Сюжет-то и стал классическим благодаря таланту автора. Кажется, всего три больших романа написал Гончаров, и все три – точное попадание в цель, если под целью понимать читательский интерес. Да, пожалуй, и общественный тоже. Хотя, понимаю, формулировка «общественный интерес» может покоробить чей-то слишком нежный вкус. Однако уверен, что по выходе своем роман снискал популярность не только среди юношества, но и среди общества взрослых образованных людей, на что делал расчет и сам автор, будучи именно взрослым образованным человеком. Роман и написан «по вопросу», как и последовавший за ним «Обломов» и, несколько в меньшей степени, «Обрыв».
Часть 1.
Молодой человек, Александр Федорыч Адуев, здоровый, крепкий, румяный, беззаботный, с шелковистыми локонами, несколько восторженный, каким и положено быть взлелеянному материнской лаской единственному любимому сыну, окончивши провинциальный университет, покидает родное гнездо и едет в Петербург.
Зачем?
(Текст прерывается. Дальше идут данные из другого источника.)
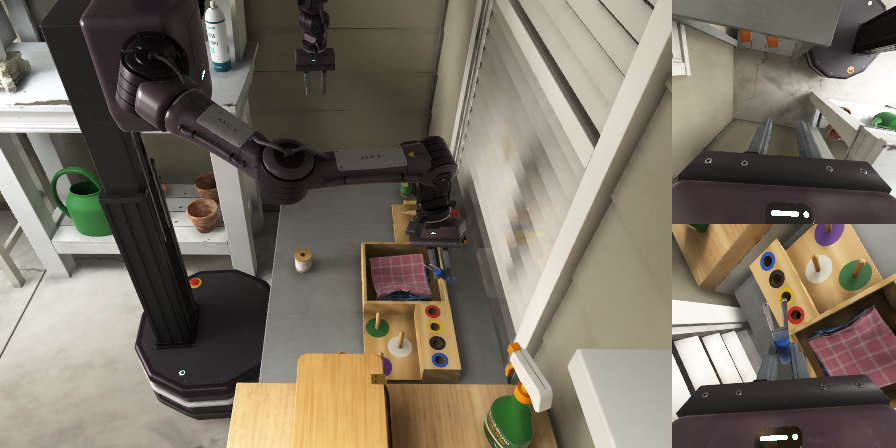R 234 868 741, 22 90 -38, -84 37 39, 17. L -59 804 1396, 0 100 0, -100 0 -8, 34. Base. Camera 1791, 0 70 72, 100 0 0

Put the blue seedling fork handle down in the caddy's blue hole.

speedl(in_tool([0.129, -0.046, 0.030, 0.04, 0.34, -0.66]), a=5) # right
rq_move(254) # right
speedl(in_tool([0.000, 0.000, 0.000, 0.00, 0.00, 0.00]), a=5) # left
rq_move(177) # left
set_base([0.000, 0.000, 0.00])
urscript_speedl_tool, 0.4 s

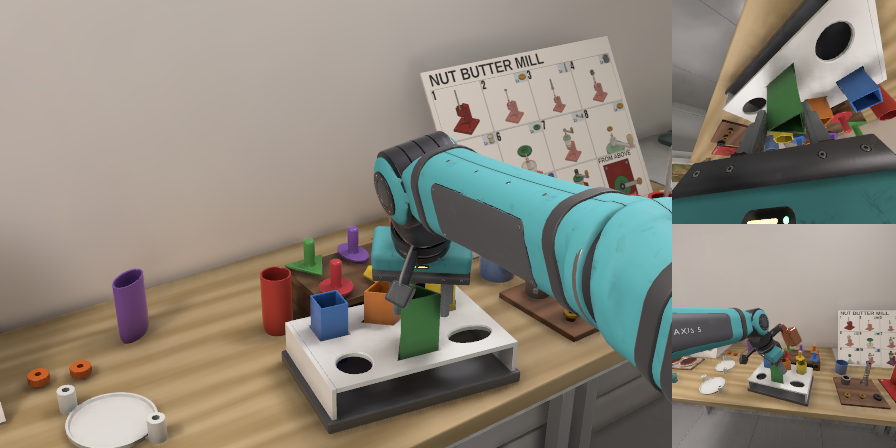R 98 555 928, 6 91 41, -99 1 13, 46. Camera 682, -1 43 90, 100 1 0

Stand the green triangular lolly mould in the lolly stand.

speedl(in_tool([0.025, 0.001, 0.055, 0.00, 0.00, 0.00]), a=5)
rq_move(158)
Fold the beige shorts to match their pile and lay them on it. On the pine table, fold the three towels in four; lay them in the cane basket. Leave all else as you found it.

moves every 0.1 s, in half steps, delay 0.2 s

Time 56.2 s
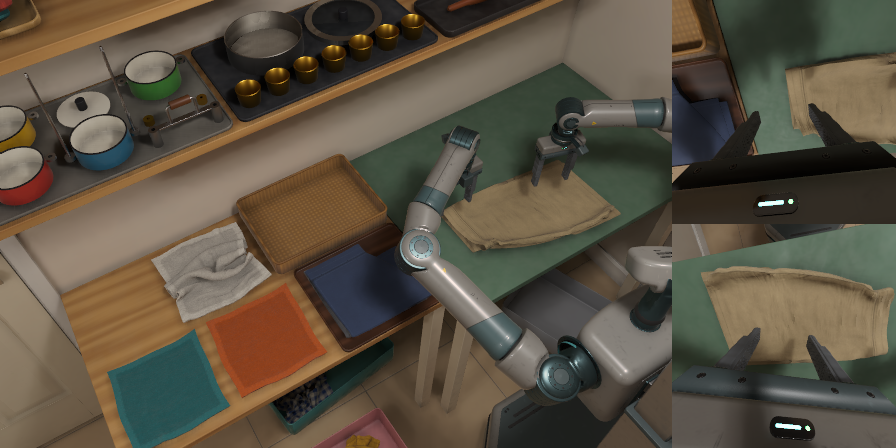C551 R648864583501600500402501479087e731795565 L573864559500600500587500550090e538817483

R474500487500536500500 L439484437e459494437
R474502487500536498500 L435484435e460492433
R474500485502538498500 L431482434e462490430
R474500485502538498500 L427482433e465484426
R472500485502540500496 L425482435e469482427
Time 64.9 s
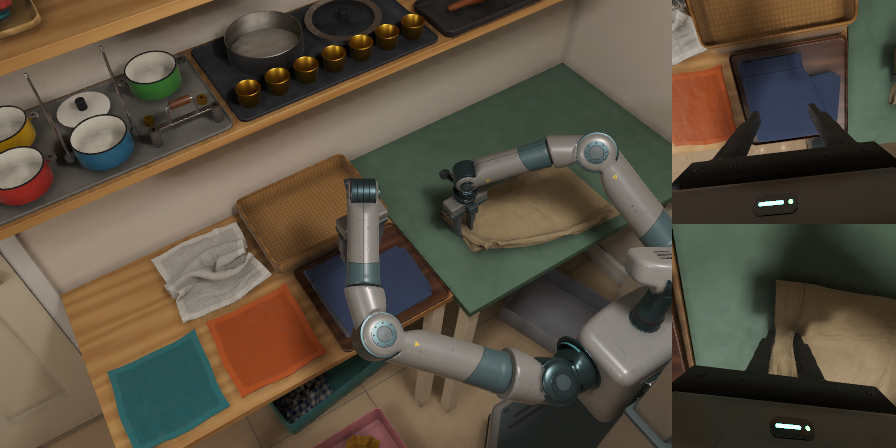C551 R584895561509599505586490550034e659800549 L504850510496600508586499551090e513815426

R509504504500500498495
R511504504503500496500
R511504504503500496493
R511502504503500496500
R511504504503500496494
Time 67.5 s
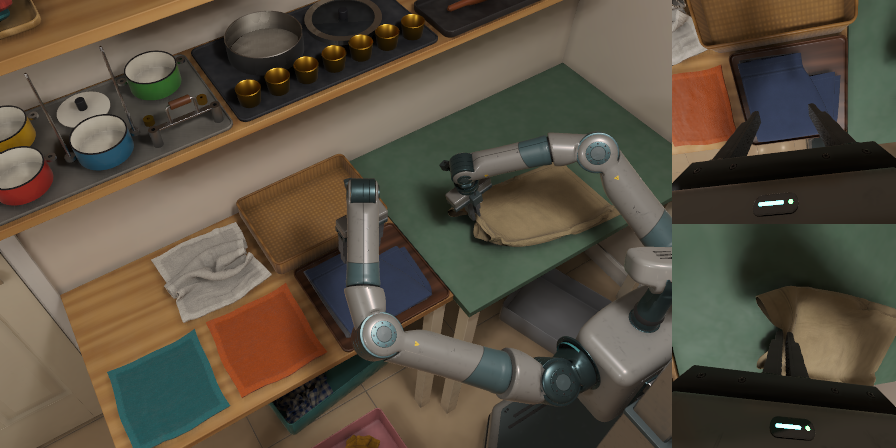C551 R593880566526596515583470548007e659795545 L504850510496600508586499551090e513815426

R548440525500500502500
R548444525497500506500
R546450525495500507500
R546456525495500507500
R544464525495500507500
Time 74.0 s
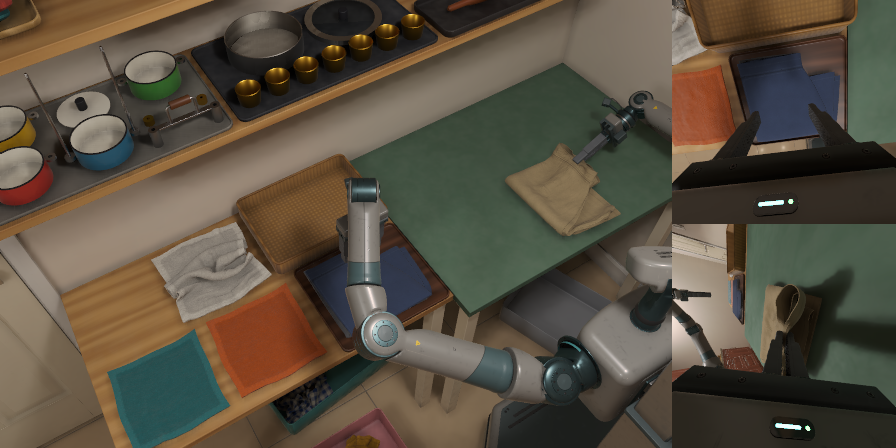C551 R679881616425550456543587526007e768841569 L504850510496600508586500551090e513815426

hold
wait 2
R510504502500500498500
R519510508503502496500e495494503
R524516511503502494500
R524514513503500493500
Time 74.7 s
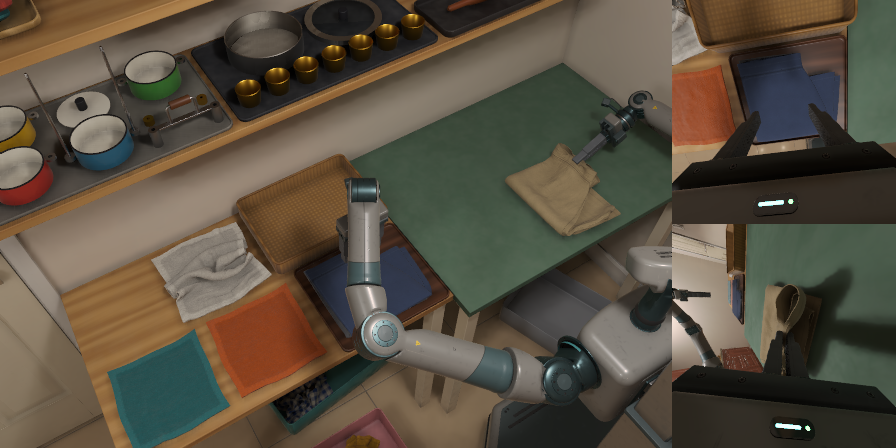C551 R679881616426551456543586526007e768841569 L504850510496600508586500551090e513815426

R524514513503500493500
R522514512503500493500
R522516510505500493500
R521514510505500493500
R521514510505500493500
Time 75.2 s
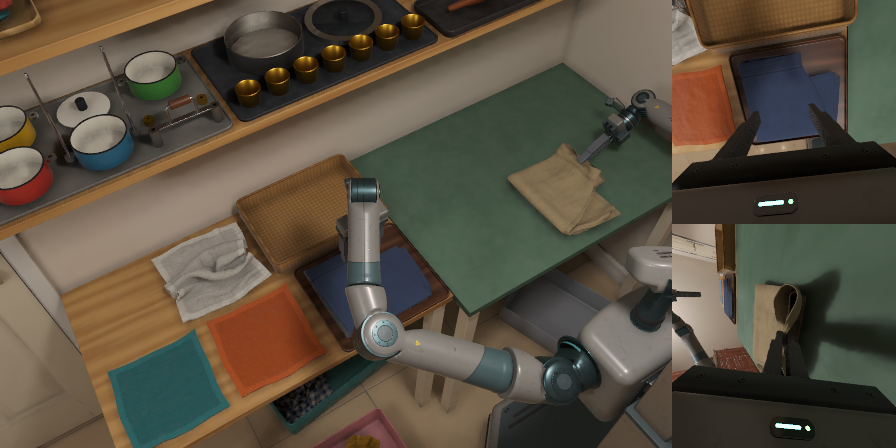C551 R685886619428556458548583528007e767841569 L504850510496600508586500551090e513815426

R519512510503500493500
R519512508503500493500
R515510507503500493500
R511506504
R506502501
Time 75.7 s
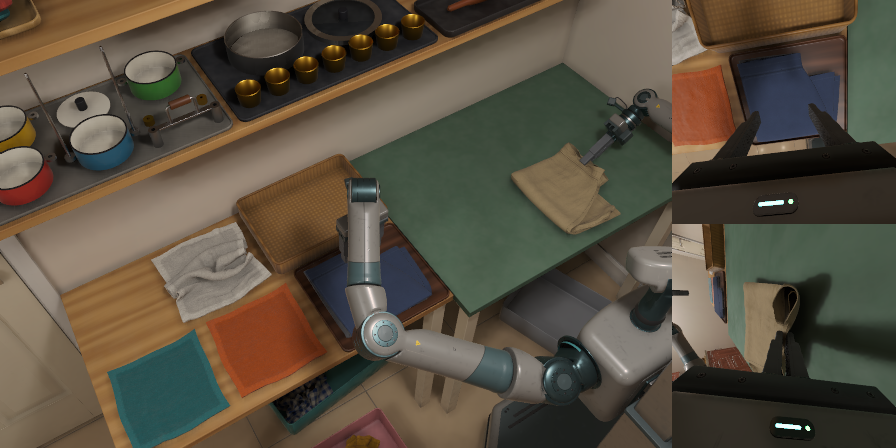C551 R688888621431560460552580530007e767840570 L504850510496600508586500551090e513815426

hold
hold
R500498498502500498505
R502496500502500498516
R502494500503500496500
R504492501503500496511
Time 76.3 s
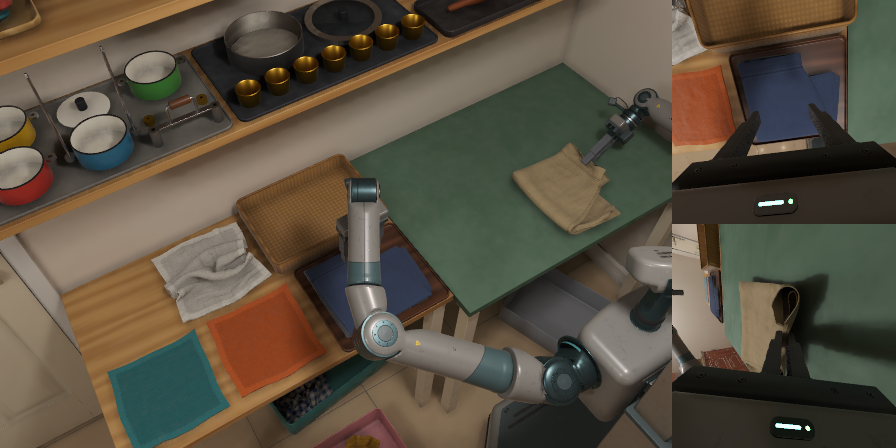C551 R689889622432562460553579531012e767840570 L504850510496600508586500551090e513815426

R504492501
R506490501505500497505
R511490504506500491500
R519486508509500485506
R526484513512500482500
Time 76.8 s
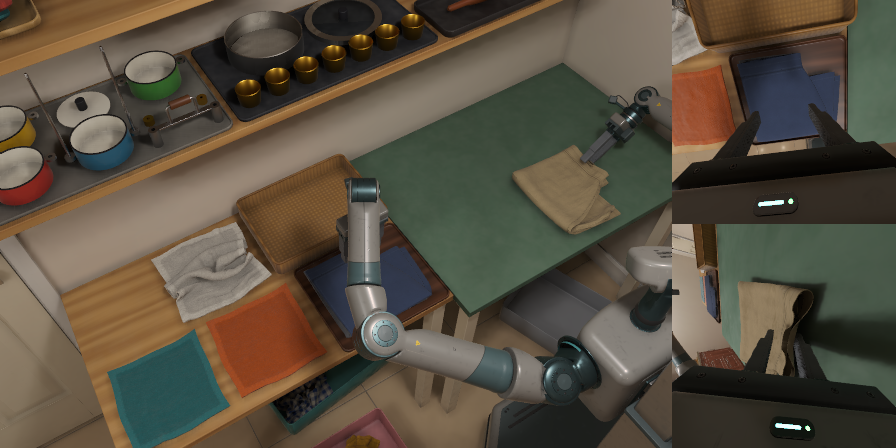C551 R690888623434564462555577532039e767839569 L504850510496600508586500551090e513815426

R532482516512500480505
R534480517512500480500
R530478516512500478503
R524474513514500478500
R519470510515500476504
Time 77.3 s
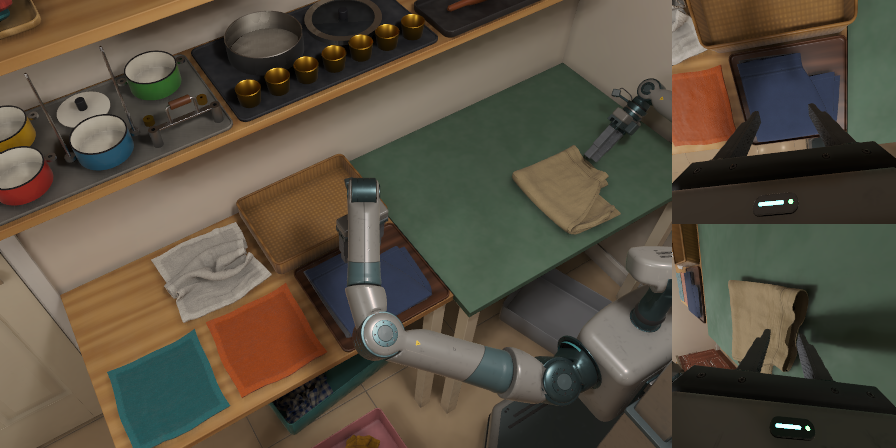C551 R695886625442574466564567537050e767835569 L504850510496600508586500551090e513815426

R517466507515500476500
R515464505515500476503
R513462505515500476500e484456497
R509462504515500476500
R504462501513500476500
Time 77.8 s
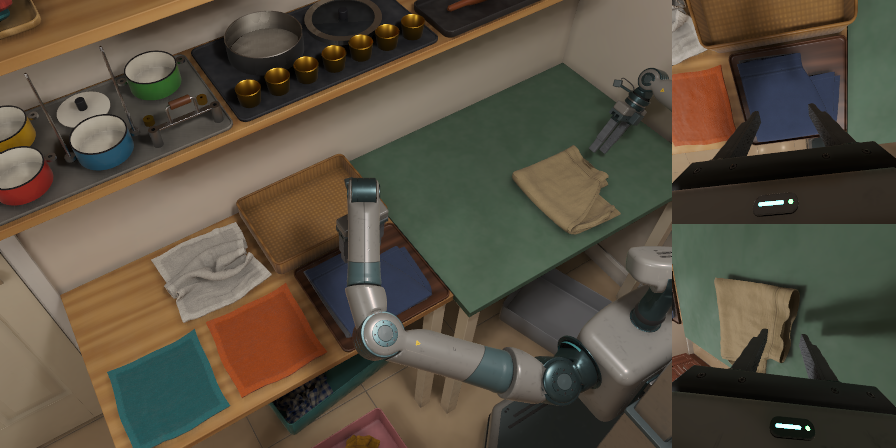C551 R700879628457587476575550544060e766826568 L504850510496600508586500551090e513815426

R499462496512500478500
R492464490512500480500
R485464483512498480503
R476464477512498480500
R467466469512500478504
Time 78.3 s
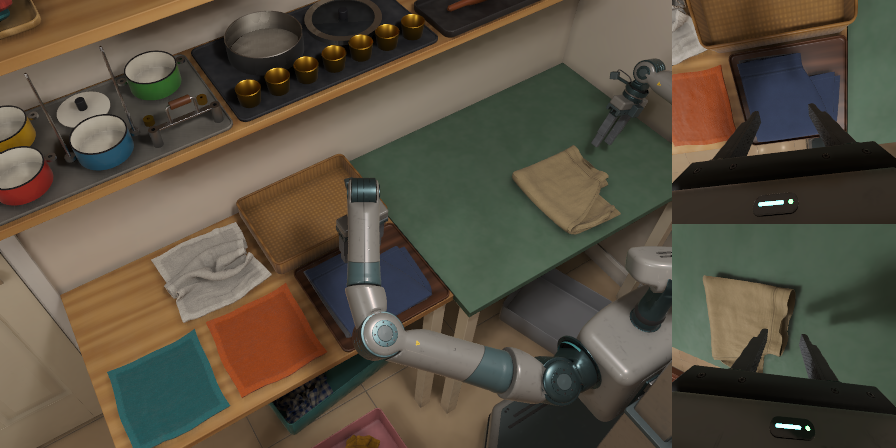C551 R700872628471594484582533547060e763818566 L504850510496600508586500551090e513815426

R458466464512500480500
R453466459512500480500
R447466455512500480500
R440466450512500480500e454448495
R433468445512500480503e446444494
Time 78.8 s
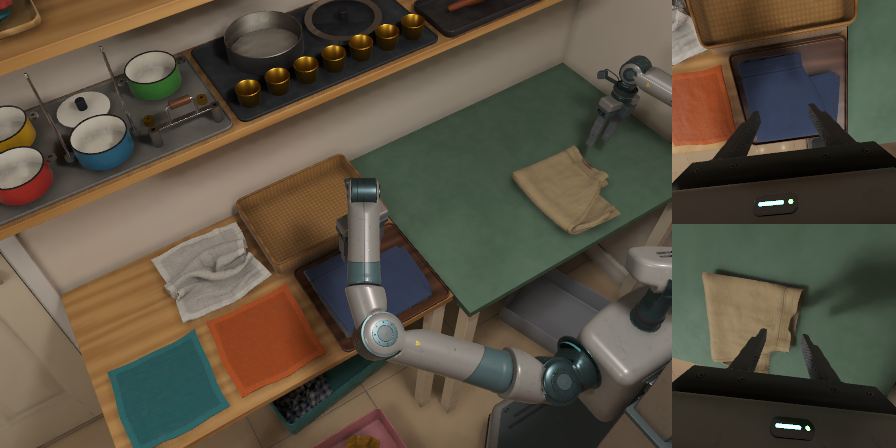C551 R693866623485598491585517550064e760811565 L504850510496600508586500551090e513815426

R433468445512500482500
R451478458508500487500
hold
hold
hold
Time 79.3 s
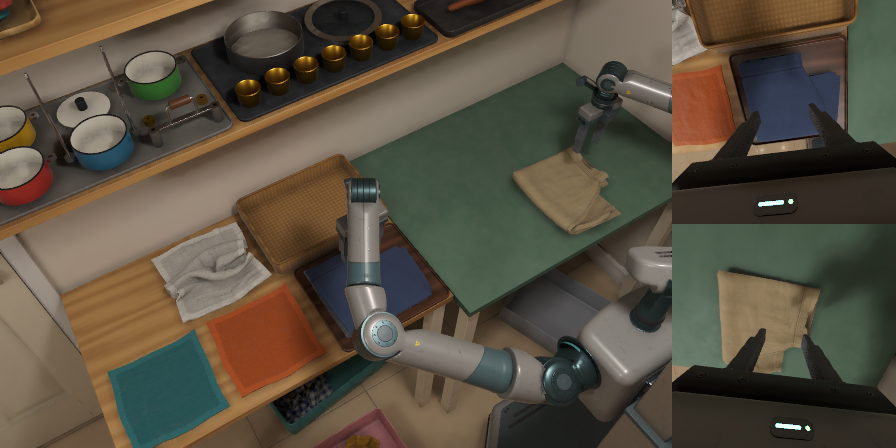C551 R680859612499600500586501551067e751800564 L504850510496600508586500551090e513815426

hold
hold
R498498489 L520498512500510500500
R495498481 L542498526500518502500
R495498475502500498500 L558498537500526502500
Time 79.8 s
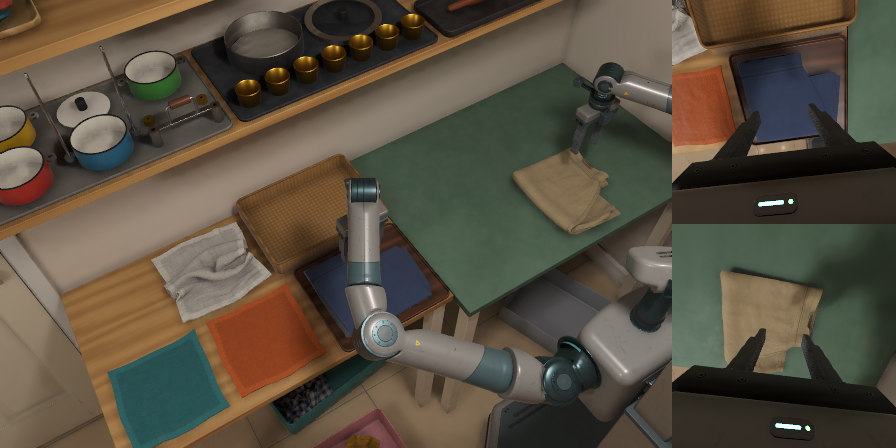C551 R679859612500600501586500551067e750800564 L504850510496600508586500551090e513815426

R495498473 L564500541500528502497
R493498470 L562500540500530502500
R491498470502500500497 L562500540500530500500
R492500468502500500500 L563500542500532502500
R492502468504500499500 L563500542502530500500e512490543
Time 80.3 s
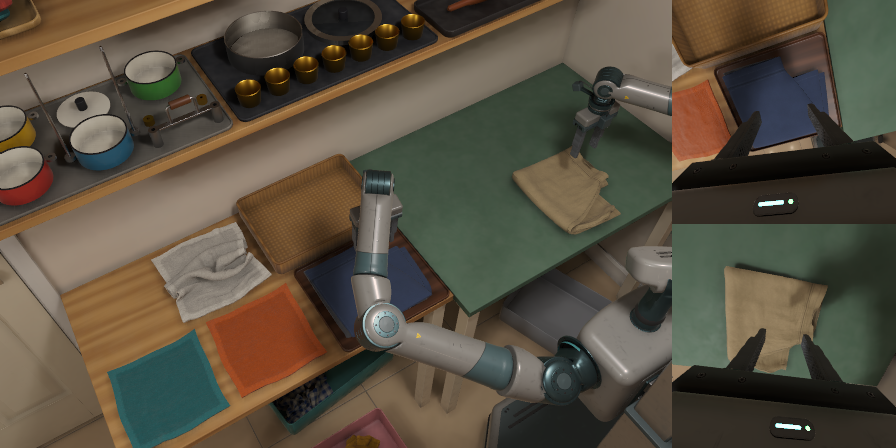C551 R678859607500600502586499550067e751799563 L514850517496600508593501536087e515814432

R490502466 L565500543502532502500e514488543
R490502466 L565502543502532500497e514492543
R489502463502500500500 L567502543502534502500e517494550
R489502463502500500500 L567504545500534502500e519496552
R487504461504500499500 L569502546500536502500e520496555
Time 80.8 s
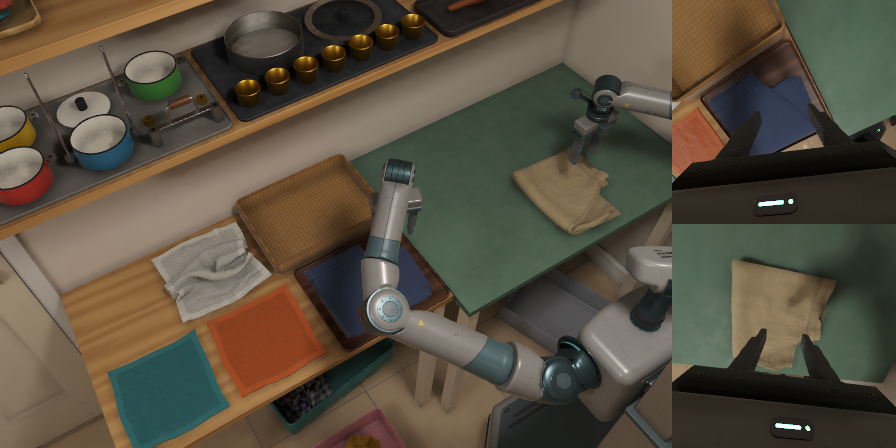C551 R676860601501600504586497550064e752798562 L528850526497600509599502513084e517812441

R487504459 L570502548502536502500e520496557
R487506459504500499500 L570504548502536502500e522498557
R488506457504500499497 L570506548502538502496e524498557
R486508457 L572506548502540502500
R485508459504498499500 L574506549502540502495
Бог весть. Он и сам не знает. По приезде в Петербург на прямой вопрос дядюшки: «Скажи-ка, зачем ты сюда приехал?», он отвечает: «Меня влекло какое-то неодолимое стремление, жажда благородной деятельности; во мне кипело желание уяснить и осуществить те надежды, которые толпились…», тут суховатый дядюшка прервал его вопросом: «Не пишешь ли ты стихов?» Яснее, кажется, не скажешь.
Но вернемся к проводам: мать в расстроенных чувствах, заливаясь слезами, собирает сына в дорогу, дворня мечется без толку по всему дому, а также между домом и коляской, камердинер пакует свой чемодан, ямщик хладнокровно ожидает окончания хлопот, а виновник всей этой суеты, двадцатилетний Саша, мирно почивает. Приезжают гости – провожать юного искателя приключений, а заодно уж и позавтракать. Здесь и соседи, и сельский батюшка, и Марья Карповна с дочкой Софьей на выданье, и непременный член любого мероприятия, Антон Иваныч.
Что за человек, Антон Иваныч? Зачем он здесь? Не говоря много, скажу лишь, что гончаровский Антон Иваныч – это точная копия гоголевского Антона Прокофьича Голопузя, которого всякий обыватель, кормящий его обедом или завтраком, почитал себя вправе посылать к кому угодно с записками, или с баночкой вишневого варенья для Марьи Ивановны, или с передачами приветов, поздравлений с днем ангела и прочими несложными поручениями. Антон Иваныч, как и Антон Прокофьич, живет исключительно чужими заботами и горестями, не теряя при этом ни полноты телесной, ни природной жизнерадостности; «но ведь известно, что чужие заботы и горести не сушат нас: это так заведено у людей».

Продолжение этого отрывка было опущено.